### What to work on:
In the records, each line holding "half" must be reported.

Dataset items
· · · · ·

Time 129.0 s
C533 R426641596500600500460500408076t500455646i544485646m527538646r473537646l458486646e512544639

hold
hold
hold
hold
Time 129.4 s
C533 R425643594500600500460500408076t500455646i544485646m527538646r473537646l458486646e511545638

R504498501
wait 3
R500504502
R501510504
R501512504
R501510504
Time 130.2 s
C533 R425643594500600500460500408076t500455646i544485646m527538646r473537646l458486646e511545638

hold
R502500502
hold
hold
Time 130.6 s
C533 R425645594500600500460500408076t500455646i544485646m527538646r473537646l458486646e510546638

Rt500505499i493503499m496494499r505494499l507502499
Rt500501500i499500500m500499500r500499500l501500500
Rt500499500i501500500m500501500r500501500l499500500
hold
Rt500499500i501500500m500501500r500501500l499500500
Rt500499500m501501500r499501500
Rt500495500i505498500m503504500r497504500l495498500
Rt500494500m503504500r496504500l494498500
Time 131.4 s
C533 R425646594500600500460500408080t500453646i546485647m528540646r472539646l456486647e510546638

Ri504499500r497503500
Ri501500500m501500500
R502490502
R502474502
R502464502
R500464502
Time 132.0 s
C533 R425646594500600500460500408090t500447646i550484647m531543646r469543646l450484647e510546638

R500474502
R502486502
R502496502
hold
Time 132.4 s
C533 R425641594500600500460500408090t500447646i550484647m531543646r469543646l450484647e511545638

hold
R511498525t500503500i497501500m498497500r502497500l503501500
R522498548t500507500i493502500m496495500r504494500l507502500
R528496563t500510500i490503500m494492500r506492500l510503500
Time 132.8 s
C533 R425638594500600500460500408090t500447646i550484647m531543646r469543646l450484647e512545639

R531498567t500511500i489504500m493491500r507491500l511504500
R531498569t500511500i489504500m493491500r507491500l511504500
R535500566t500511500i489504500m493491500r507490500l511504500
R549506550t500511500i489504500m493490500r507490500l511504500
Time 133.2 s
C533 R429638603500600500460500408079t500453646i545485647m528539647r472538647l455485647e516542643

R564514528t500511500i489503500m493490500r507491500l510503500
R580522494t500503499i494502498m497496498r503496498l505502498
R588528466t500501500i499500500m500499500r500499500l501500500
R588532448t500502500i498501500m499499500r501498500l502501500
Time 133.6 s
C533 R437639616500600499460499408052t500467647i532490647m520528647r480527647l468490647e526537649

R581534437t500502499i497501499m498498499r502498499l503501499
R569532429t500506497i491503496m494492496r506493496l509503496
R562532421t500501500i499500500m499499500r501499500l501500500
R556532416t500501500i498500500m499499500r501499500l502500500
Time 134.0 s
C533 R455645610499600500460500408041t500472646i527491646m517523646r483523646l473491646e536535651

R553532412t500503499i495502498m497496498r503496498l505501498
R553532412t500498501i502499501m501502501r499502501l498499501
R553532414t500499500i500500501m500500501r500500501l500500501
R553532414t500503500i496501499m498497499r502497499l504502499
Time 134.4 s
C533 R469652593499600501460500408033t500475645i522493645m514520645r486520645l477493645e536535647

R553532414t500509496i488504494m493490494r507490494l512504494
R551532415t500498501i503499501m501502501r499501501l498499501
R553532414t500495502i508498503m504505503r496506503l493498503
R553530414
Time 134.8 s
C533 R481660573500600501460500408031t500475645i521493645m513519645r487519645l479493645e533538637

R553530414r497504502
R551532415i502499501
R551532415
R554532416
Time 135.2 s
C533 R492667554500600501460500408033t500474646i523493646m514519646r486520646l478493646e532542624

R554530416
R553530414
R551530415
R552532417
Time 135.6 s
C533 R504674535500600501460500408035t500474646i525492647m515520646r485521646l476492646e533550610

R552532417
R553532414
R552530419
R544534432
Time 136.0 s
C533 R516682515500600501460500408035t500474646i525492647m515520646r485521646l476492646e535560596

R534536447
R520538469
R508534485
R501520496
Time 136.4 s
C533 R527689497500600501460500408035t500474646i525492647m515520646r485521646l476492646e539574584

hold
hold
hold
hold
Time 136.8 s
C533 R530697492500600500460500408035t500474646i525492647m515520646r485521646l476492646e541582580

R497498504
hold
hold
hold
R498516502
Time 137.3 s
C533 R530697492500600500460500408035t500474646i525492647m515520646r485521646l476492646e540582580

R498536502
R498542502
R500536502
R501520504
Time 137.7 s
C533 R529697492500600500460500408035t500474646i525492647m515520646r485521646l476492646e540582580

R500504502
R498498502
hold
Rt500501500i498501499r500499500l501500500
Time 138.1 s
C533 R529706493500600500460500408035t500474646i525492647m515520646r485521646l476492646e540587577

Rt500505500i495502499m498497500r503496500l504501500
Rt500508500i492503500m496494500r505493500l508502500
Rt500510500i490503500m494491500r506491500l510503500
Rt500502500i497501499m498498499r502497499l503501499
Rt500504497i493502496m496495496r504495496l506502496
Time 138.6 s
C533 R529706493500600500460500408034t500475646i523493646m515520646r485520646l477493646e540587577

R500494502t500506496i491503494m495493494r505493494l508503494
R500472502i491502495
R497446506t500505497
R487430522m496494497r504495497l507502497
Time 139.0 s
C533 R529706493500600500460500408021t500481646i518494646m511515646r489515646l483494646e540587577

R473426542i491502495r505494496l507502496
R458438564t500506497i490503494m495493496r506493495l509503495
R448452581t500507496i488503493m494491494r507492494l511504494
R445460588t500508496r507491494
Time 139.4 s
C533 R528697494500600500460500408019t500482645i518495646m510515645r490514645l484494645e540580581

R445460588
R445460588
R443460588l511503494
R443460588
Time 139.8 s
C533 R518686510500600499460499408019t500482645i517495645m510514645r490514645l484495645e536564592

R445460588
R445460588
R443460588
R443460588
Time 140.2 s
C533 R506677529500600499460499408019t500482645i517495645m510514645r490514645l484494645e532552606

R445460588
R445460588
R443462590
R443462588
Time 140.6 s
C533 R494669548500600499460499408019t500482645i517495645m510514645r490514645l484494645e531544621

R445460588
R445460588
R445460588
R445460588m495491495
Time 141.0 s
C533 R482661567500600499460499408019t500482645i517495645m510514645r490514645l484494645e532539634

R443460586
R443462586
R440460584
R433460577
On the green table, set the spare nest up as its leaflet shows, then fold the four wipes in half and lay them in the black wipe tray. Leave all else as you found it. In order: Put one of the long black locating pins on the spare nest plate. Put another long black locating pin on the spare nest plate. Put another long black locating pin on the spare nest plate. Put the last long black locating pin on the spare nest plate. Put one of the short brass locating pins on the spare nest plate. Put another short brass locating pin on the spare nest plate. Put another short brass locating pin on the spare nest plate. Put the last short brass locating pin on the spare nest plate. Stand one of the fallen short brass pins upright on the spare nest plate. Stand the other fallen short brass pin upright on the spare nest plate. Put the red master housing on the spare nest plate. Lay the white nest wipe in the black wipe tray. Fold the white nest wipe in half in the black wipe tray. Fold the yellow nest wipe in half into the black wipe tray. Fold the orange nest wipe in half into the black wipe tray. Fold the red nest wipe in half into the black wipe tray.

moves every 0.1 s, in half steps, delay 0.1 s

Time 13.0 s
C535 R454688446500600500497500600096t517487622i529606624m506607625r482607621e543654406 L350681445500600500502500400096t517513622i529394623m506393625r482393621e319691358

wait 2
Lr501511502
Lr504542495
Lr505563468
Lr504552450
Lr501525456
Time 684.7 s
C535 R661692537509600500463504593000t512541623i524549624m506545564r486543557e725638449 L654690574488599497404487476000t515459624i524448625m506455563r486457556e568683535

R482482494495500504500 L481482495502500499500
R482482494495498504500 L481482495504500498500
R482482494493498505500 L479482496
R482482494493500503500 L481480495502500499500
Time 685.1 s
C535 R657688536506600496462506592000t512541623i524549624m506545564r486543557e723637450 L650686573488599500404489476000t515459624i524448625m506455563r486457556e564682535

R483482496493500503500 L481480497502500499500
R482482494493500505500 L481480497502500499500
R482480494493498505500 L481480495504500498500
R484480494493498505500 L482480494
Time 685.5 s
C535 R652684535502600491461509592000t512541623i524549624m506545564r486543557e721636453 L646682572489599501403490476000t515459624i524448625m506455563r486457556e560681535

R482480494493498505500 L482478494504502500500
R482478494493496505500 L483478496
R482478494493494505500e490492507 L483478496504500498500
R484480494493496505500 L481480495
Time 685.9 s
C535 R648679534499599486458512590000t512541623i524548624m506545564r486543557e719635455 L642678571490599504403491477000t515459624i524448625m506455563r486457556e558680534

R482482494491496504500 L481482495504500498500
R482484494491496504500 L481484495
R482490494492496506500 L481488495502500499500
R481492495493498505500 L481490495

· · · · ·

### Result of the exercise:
On the green table, set the spare nest up as its leaflet shows, then fold the four wipes in half and lay them in the black wipe tray. Leave all else as you found it. In order: Put one of the long black locating pins on the spare nest plate. Put another long black locating pin on the spare nest plate. Put another long black locating pin on the spare nest plate. Put the last long black locating pin on the spare nest plate. Put one of the short brass locating pins on the spare nest plate. Put another short brass locating pin on the spare nest plate. Put another short brass locating pin on the spare nest plate. Put the last short brass locating pin on the spare nest plate. Stand one of the fallen short brass pins upright on the spare nest plate. Stand the other fallen short brass pin upright on the spare nest plate. Put the red master housing on the spare nest plate. Lay the white nest wipe in the black wipe tray. Fold the white nest wipe in half in the black wipe tray. Fold the yellow nest wipe in half into the black wipe tray. Fold the orange nest wipe in half into the black wipe tray. Fold the red nest wipe in half into the black wipe tray.
moves every 0.1 s, in half steps, delay 0.1 s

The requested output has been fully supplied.